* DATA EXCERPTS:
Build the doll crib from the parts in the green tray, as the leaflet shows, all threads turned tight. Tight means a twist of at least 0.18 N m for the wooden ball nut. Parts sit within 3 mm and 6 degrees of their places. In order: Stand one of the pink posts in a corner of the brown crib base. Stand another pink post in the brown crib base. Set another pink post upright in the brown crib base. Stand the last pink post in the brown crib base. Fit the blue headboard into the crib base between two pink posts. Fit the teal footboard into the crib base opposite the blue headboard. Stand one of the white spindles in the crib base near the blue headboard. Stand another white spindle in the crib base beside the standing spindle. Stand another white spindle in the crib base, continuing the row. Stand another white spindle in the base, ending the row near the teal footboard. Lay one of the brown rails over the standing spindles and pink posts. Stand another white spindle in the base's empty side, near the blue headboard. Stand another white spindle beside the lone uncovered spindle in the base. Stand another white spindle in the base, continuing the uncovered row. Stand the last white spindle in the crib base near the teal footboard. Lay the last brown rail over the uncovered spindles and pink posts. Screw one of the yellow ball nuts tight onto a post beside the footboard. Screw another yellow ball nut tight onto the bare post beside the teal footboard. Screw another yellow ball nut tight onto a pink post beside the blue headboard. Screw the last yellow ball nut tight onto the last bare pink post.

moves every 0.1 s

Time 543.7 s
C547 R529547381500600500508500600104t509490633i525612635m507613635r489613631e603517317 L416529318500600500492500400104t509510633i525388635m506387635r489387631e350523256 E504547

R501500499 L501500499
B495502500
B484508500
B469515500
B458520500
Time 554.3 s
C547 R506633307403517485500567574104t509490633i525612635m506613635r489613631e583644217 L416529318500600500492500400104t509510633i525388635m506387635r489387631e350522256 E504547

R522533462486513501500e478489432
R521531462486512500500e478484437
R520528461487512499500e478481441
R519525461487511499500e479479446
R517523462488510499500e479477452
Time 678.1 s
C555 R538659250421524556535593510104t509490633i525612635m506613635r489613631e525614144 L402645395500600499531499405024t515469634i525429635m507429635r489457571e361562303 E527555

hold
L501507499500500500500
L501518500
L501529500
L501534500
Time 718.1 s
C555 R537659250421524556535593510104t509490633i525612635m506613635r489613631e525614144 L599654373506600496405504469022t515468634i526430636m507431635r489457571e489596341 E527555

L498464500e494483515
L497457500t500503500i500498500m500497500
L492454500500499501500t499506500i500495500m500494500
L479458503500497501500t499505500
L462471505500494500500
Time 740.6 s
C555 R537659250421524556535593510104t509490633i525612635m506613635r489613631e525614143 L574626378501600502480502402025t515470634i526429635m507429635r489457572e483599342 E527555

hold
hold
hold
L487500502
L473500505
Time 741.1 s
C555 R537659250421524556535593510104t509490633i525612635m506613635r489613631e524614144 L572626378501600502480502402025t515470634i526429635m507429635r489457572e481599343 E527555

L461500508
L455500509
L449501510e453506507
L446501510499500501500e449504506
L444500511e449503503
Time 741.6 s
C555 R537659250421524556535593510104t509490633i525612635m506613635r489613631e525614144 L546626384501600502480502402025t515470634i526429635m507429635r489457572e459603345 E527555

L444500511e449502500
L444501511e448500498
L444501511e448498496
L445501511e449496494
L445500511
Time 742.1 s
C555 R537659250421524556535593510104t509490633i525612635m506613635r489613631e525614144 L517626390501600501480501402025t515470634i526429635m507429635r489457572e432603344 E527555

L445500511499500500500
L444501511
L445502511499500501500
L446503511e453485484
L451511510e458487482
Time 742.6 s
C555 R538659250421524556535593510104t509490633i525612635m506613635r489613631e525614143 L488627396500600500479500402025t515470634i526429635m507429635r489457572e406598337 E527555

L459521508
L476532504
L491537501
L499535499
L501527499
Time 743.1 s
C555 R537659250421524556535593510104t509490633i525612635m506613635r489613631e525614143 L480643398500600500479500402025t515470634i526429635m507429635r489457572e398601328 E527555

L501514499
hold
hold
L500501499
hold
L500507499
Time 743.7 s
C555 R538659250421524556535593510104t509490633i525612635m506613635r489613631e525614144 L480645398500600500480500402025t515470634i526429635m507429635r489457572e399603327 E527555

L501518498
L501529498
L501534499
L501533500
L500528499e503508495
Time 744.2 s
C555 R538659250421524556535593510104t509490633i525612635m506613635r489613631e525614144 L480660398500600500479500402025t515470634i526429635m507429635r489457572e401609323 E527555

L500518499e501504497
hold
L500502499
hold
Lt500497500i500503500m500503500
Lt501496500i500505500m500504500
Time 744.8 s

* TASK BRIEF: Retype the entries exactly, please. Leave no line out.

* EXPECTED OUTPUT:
Build the doll crib from the parts in the green tray, as the leaflet shows, all threads turned tight. Tight means a twist of at least 0.18 N m for the wooden ball nut. Parts sit within 3 mm and 6 degrees of their places. In order: Stand one of the pink posts in a corner of the brown crib base. Stand another pink post in the brown crib base. Set another pink post upright in the brown crib base. Stand the last pink post in the brown crib base. Fit the blue headboard into the crib base between two pink posts. Fit the teal footboard into the crib base opposite the blue headboard. Stand one of the white spindles in the crib base near the blue headboard. Stand another white spindle in the crib base beside the standing spindle. Stand another white spindle in the crib base, continuing the row. Stand another white spindle in the base, ending the row near the teal footboard. Lay one of the brown rails over the standing spindles and pink posts. Stand another white spindle in the base's empty side, near the blue headboard. Stand another white spindle beside the lone uncovered spindle in the base. Stand another white spindle in the base, continuing the uncovered row. Stand the last white spindle in the crib base near the teal footboard. Lay the last brown rail over the uncovered spindles and pink posts. Screw one of the yellow ball nuts tight onto a post beside the footboard. Screw another yellow ball nut tight onto the bare post beside the teal footboard. Screw another yellow ball nut tight onto a pink post beside the blue headboard. Screw the last yellow ball nut tight onto the last bare pink post.

moves every 0.1 s

Time 543.7 s
C547 R529547381500600500508500600104t509490633i525612635m507613635r489613631e603517317 L416529318500600500492500400104t509510633i525388635m506387635r489387631e350523256 E504547

R501500499 L501500499
B495502500
B484508500
B469515500
B458520500
Time 554.3 s
C547 R506633307403517485500567574104t509490633i525612635m506613635r489613631e583644217 L416529318500600500492500400104t509510633i525388635m506387635r489387631e350522256 E504547

R522533462486513501500e478489432
R521531462486512500500e478484437
R520528461487512499500e478481441
R519525461487511499500e479479446
R517523462488510499500e479477452
Time 678.1 s
C555 R538659250421524556535593510104t509490633i525612635m506613635r489613631e525614144 L402645395500600499531499405024t515469634i525429635m507429635r489457571e361562303 E527555

hold
L501507499500500500500
L501518500
L501529500
L501534500
Time 718.1 s
C555 R537659250421524556535593510104t509490633i525612635m506613635r489613631e525614144 L599654373506600496405504469022t515468634i526430636m507431635r489457571e489596341 E527555

L498464500e494483515
L497457500t500503500i500498500m500497500
L492454500500499501500t499506500i500495500m500494500
L479458503500497501500t499505500
L462471505500494500500
Time 740.6 s
C555 R537659250421524556535593510104t509490633i525612635m506613635r489613631e525614143 L574626378501600502480502402025t515470634i526429635m507429635r489457572e483599342 E527555

hold
hold
hold
L487500502
L473500505
Time 741.1 s
C555 R537659250421524556535593510104t509490633i525612635m506613635r489613631e524614144 L572626378501600502480502402025t515470634i526429635m507429635r489457572e481599343 E527555

L461500508
L455500509
L449501510e453506507
L446501510499500501500e449504506
L444500511e449503503
Time 741.6 s
C555 R537659250421524556535593510104t509490633i525612635m506613635r489613631e525614144 L546626384501600502480502402025t515470634i526429635m507429635r489457572e459603345 E527555

L444500511e449502500
L444501511e448500498
L444501511e448498496
L445501511e449496494
L445500511
Time 742.1 s
C555 R537659250421524556535593510104t509490633i525612635m506613635r489613631e525614144 L517626390501600501480501402025t515470634i526429635m507429635r489457572e432603344 E527555

L445500511499500500500
L444501511
L445502511499500501500
L446503511e453485484
L451511510e458487482
Time 742.6 s
C555 R538659250421524556535593510104t509490633i525612635m506613635r489613631e525614143 L488627396500600500479500402025t515470634i526429635m507429635r489457572e406598337 E527555

L459521508
L476532504
L491537501
L499535499
L501527499
Time 743.1 s
C555 R537659250421524556535593510104t509490633i525612635m506613635r489613631e525614143 L480643398500600500479500402025t515470634i526429635m507429635r489457572e398601328 E527555

L501514499
hold
hold
L500501499
hold
L500507499
Time 743.7 s
C555 R538659250421524556535593510104t509490633i525612635m506613635r489613631e525614144 L480645398500600500480500402025t515470634i526429635m507429635r489457572e399603327 E527555

L501518498
L501529498
L501534499
L501533500
L500528499e503508495
Time 744.2 s
C555 R538659250421524556535593510104t509490633i525612635m506613635r489613631e525614144 L480660398500600500479500402025t515470634i526429635m507429635r489457572e401609323 E527555

L500518499e501504497
hold
L500502499
hold
Lt500497500i500503500m500503500
Lt501496500i500505500m500504500
Time 744.8 s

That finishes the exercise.